Leading economists have frequently drawn attention to the generous treatment given to Germany in the ‘London Agreement’ in 1953 – whilst Germany itself and its partners have studiously avoided all mention of the fact! Half its pre- and post-war debts were cancelled and, more important, it only had to service the remainder when it ran a trade surplus.
“It was after substantial debt relief that the German economy was able to grow — and reform itself —­ in the 1950s.”(Prof Joseph Stiglitz & 17 others, Jan 2015)
“Germany was happy enough to accept massive debt cancellation after the second world war, under the Marshall plan. As the current German government itself seems incapable of even a modicum of humility on this score, surely this is something the world should be reminding it of before it succeeds singlehandedly in plunging Greece into the kind of crisis others helped Germany to avoid.” (Professor Naomi Eilan, University of Warwick)
For a more detailed account of debt cancellation under the Marshall Plan, browse for, Calling Germany on its hypocrisy in the Eurozone debt crisis”, by Professor, Albrecht Ritschl, of the LSE.

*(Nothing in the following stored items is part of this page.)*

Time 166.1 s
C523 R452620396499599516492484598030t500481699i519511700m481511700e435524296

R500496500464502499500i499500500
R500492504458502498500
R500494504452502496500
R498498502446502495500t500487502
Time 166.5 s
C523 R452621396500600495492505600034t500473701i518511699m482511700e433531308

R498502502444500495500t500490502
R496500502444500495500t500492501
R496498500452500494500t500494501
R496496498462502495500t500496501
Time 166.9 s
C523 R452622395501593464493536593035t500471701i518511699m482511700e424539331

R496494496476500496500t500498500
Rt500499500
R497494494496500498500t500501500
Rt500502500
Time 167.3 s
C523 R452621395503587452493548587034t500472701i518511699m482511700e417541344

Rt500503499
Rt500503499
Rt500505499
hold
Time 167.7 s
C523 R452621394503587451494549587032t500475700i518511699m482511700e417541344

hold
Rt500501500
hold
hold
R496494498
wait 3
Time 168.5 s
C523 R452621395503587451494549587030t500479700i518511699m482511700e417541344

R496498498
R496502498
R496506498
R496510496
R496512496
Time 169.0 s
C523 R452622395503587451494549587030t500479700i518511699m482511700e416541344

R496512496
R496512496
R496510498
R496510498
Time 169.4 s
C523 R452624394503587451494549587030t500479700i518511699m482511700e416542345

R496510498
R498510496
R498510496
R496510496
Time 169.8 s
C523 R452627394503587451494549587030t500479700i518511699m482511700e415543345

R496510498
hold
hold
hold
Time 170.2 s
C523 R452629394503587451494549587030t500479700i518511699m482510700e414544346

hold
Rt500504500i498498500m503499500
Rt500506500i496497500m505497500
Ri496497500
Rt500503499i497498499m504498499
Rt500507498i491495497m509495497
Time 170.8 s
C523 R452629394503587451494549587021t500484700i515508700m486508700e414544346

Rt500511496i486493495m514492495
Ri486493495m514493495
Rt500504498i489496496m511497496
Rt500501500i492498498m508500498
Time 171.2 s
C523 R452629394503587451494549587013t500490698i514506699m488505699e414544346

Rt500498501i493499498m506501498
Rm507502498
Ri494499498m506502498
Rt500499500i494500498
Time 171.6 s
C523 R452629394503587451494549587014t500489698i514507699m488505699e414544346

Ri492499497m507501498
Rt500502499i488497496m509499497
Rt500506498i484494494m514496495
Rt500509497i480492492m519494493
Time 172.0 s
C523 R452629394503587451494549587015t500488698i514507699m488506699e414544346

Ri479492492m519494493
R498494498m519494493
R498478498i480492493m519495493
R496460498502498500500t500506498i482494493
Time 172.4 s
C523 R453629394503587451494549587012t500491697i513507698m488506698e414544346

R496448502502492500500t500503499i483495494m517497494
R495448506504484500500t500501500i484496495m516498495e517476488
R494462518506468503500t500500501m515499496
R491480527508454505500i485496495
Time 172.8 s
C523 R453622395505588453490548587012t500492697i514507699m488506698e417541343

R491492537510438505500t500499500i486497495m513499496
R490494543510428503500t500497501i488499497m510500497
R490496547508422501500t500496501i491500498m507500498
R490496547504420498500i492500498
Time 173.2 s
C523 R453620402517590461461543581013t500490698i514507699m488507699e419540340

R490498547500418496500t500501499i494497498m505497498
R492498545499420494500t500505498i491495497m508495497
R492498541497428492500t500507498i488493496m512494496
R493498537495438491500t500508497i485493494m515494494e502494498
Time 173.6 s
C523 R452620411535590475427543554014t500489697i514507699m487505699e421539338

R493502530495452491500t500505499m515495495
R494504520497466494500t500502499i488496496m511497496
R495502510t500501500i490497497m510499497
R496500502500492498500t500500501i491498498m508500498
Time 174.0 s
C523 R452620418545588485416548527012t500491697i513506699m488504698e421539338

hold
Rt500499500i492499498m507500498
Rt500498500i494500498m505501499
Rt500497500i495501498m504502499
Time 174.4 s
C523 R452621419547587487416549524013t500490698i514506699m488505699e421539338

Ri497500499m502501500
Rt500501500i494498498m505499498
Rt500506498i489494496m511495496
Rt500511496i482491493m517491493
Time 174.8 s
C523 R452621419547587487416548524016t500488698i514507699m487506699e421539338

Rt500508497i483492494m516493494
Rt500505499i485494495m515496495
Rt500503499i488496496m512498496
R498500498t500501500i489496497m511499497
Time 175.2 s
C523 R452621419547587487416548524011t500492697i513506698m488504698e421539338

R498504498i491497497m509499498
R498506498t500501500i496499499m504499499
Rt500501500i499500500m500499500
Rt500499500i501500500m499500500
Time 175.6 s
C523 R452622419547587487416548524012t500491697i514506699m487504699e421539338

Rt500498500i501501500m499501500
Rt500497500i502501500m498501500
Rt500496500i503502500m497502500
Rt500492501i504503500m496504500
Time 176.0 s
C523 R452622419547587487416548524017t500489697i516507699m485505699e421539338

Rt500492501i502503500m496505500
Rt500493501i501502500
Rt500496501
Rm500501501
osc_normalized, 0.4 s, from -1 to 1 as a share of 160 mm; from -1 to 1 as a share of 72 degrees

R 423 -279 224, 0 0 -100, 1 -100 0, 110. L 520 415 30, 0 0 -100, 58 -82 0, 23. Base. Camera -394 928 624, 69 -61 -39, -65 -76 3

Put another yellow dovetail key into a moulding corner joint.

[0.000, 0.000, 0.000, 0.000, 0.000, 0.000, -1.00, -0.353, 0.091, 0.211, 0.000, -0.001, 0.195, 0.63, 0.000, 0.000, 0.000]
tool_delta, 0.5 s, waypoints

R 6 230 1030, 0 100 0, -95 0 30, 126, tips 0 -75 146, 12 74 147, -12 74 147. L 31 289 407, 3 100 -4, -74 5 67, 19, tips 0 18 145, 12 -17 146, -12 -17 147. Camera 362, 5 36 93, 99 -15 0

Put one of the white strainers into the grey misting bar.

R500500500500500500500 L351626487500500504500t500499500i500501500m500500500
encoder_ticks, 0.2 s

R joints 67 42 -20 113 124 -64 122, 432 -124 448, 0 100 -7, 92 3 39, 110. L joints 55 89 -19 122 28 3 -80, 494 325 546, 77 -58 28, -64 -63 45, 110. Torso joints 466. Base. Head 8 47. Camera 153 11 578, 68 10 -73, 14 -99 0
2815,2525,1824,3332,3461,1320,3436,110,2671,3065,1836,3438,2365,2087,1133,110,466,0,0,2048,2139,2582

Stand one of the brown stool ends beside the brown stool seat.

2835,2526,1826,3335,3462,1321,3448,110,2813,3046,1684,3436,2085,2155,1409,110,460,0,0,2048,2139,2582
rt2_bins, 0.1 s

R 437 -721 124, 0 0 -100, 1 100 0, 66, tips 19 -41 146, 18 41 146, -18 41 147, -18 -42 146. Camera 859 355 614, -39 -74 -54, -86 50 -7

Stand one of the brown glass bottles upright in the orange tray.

The Proposal advanced by the Senate of Newcastle University
is the key to unlocking these repeated debt crises!
The motion, proposed by Ian Kitchen, the Students’ Union leader, on 19th June 2001, and passed nem con, stated that:
“Senate congratulates the Jubilee campaign for poor country debt relief on its achievements to date and re-affirms its support… In particular, Senate endorses the call by Kofi Annan, Secretary General of the United Nations, for a new, fair and transparent procedure involving ‘a debt arbitration process to balance the interests of creditors and sovereign debtors and introduce greater discipline into their relations’ (Kofi Annan, 21st Century Action Plan).”
Such a ‘fair and transparent procedure’ would not only resolve debt crises when they occur, but lessen their frequency and severity, since creditors and speculators would no longer be able to assume they would be bailed out by the taxpayer, as they were during the ‘Third World Debt’ crisis of the 70s and 80s, and have been repeatedly since that time.